If you're an intermediate victim, please do not see this text as an excuse not to help minimize the ongoing attacks by removing long root cache replies. You're in a position to help (as little as each of you can individually), please do so even if you're not the root cause of the problem.

--
Swa Frantzen -- Section 66 

Keywords: DDoS DNS spoofing
2 comment(s)

Comments

I've had to deal with spoofed IP and egress filtering for about 8 years now and one thing I've come to understand is that it's simply not possible.

It's simply too complex to implement properly to work: it's much cheaper for the ISP to deal with the consequences (i.e. slight traffic increase unless they are on the receiving end) than fix it. In consequence, it will never be fixed for any meaningful portion of the IPv4 space.

The real problem here is DNS. That dinosaur of a protocol is everywhere: there isn't a single IPv4 machine that doesn't understand it, DNS servers are numerous and (relatively) arcane to configure correctly, the infrastructure is waaay to fogiving to improperly configured servers and the core protocol is stateless. I can't think of a single example of a more dangerous protocol out there: even SMTP is better.

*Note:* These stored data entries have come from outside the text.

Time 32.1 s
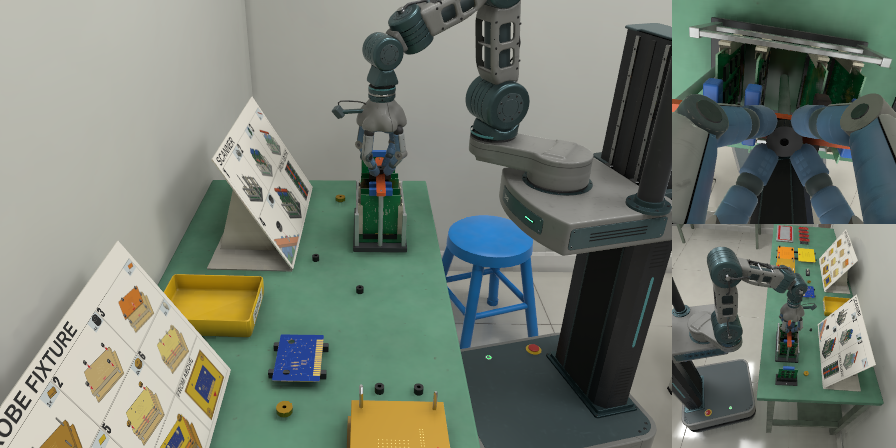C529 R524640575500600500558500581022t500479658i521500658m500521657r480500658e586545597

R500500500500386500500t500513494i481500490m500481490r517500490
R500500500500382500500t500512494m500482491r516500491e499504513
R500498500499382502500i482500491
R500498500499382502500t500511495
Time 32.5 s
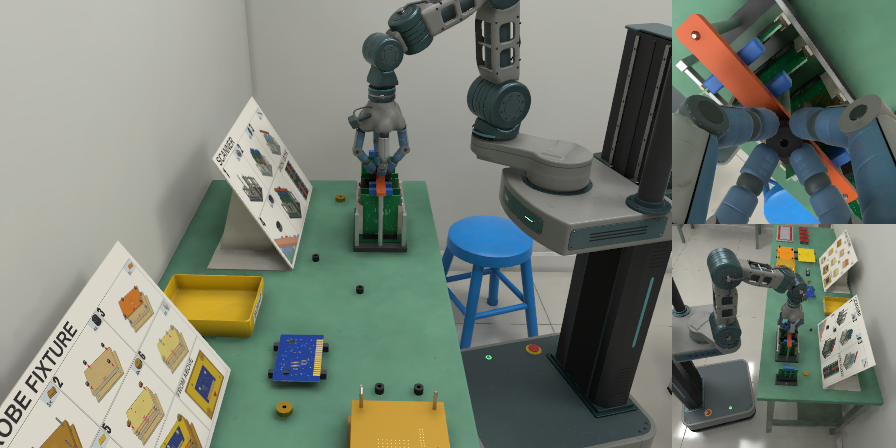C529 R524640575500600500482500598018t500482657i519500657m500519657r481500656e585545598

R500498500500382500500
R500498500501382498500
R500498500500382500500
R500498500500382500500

A short term solution would be to force all queries to go through TCP instead of UDP. It really shouldn't be a problem: all DNS servers out there have the capacity to do that already and we have a central point where that can be enforced: change the root servers to allow for TCP queries only and you're going to force everyone to update. Sure, people will still have the option to configure their servers incorrectly afterward but they WILL have to do so willingly. After this, ISP could start blocking UDP 53 traffic, both way and so could DDOS victims: there will be no harm done since "well behaved" servers would now used a different port.

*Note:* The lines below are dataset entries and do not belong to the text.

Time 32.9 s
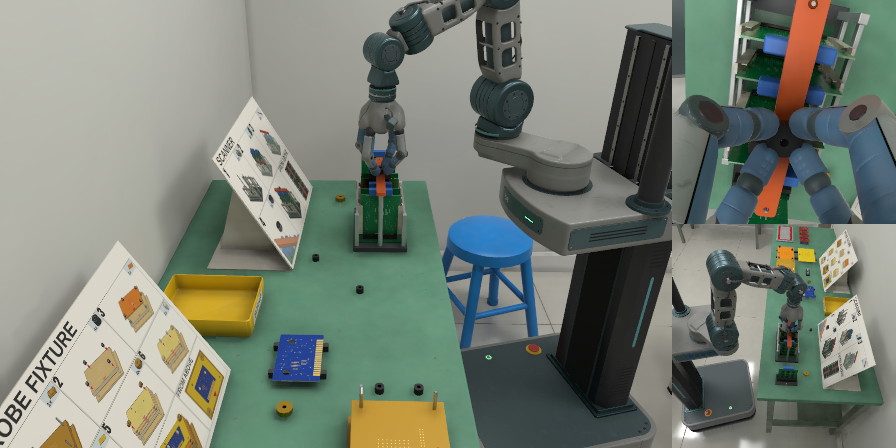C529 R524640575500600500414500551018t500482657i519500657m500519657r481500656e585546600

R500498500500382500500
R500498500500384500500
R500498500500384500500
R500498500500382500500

The only really trouble, of course, if whether the root servers can handle this or not. I frankly have no idea, but if they can't, then it'll certainly be cheaper to update that infrastructure than any other proposed solution.
Reverse Path Forwarding is the answer for ISPs struggling with ingress/egress filtering.

Shutting down DNS over UDP is costly on servers, and will slow down all Internet traffic, not something ISPs will want to advertise.

I'm not saying it's easy, but it is possible and some ISPs are doing it properly.

DNS isn't the problem, spoofing is. And spoofing is a problem for more than just DNS or even UDP.